The registration process is available online and allows you to get your confirmation right away. You'll just need to select your test date and testing center when you register, along with uploading a photo of yourself. This is also the time to choose which schools you want to receive your test scores. Your admission ticket will be available after you register, and you'll need to bring this with you on the day of your test. Note that you can't use a calculator for this test, but you will need to bring pencils and a photo ID.
Scoring the SAT Subject Test - Physics
You'll find your scores online a few weeks after your test date. Content area tests are scored on a scale of 200 to 800 points. You get one point for each correct score, and fractional deductions are made for each incorrect score. No points are deducted for questions that you leave blank. The score report is also sent to your high school and the colleges you selected at registration.

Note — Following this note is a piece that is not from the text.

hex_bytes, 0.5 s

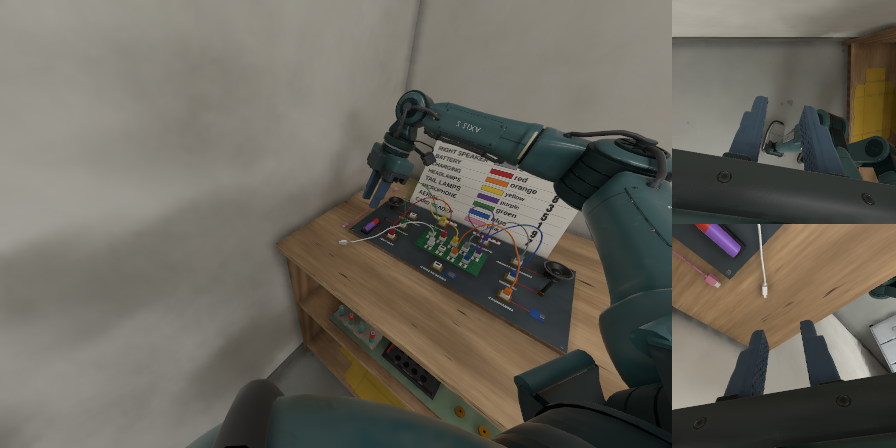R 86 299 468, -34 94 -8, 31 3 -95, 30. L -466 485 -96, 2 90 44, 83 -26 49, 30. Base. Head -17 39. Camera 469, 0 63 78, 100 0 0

You'll see questions covering kinematics, dynamics and circular motion. You'll also need to apply basic physics principles to problems on energy and momentum, simple harmonic motion and gravity. You'll want to be familiar with formulas for speed and velocity, and you should be able to define acceleration and recognize its formula. You'll also need knowledge of the differences between potential and kinetic energy. You might be asked to apply Newton's laws of motion or explain laws like Kepler's laws of planetary motion or the law of gravitation.
Electricity and Magnetism
In this section of the test, you'll be asked about electric fields, capacitance, circuit elements and magnetism. You'll need to know how Coulomb's law is used to explain the relationship between force, distance and charge and what the equation and uses are for Ohm's law. You'll need to be familiar with the definition for magnetic force, and you might need to explain what a magnetic field is. You can expect to see questions on electric potential, electric force fields, parallel-plate capacitors and Faraday's law.
Waves and Optics
This section asks you to apply physics properties to questions on reflection and refraction, physical optics and ray optics. You should be familiar with the methods used to measure waves and know how to measure wavelength and wave speed. You could also be asked about applications for the Doppler Effect or how color and light are related. This section will also test your knowledge of how images are formed in mirrors and lenses and why Snell's law is used to determine how light waves are bent. Other concepts covered in this section include single-slit diffraction and polarization.
Heat and Thermodynamics
This section focuses on thermal properties and laws of thermodynamics. You'll need to know how temperature is expressed and what happens to a substance's temperature when heat is added or removed. You could be asked about the calculation for specific heat or the process of thermal expansion. You should be familiar with the first and second laws of thermodynamics and prepared to apply these laws to different problems.
In this section, you'll see questions on Quantum phenomena and relativity. You should be prepared to answer questions on atomic theory and nuclear and particle physics. You might be asked about the importance of the Bohr model and its connection to earlier theories, like the Rutherford model. You'll need to be familiar with the different types of nuclear reactions and be able to explain various theories on relativity.
This section features questions on the historical aspects of physics and focuses on your ability to perform graphical analysis or use math to solve problems. Be prepared for questions on astrophysics and applications for chaos theory in addition to questions focused on the phenomenon of superconductivity.